Этот тихий теперь любитель поторговаться уже не просил придачи, как раньше на «берлинском базаре».

4

Солдат Каспери Ахвен пришел к капитану медицинской службы Кола. У порога он слегка выпятил живот, что должно было соответствовать стойке «смирно».

Капитан только что возвратился из трехмесячного отпуска. С Ахвеном они старые знакомые. Уже с первых дней войны, вернее, с того времени, когда войну еще только ожидали, капитан запомнил это безвременно сморщившееся лицо и щупловатое тело, в котором угадывалась жилистость можжевельника.

Полевой госпиталь в пограничной деревне уже тогда был в полной готовности. Пустой дом ждал, ждали приготовленные койки. Кого? Это было тайной. Но можно было быть уверенным, что не будут пустовать ни дом, ни койки, пусть только мясорубка начнет вертеться!.. Несмотря на весь свой опыт, привычку и философский склад ума, доктор Кола немного нервничал.
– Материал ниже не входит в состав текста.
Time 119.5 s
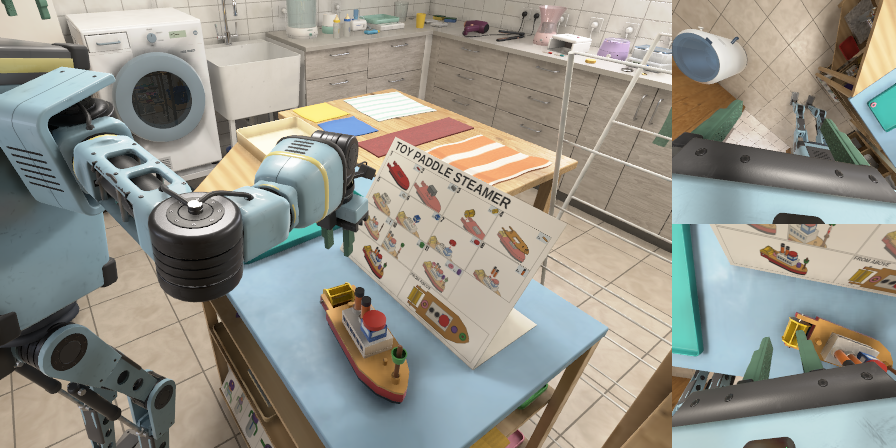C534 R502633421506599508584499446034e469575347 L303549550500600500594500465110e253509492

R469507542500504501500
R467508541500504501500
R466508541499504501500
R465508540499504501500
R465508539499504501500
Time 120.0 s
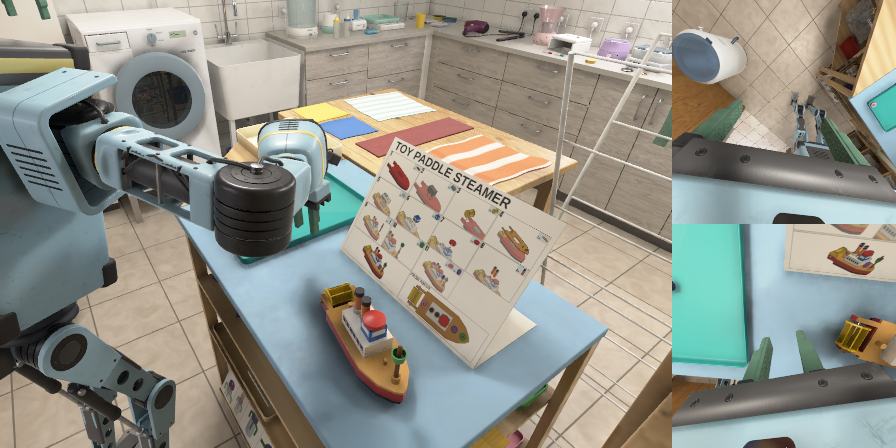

Конечно, в цивилизованном обществе должны быть припасены больничные койки для тех, кто заболеет или окажется жертвой несчастного случая. И койки заполняются с точностью, предсказанной статистикой. Но это совсем не то. Белые койки внушали доктору какое-то мрачное предчувствие: скоро мясорубка войны, должно быть, начнет крутиться.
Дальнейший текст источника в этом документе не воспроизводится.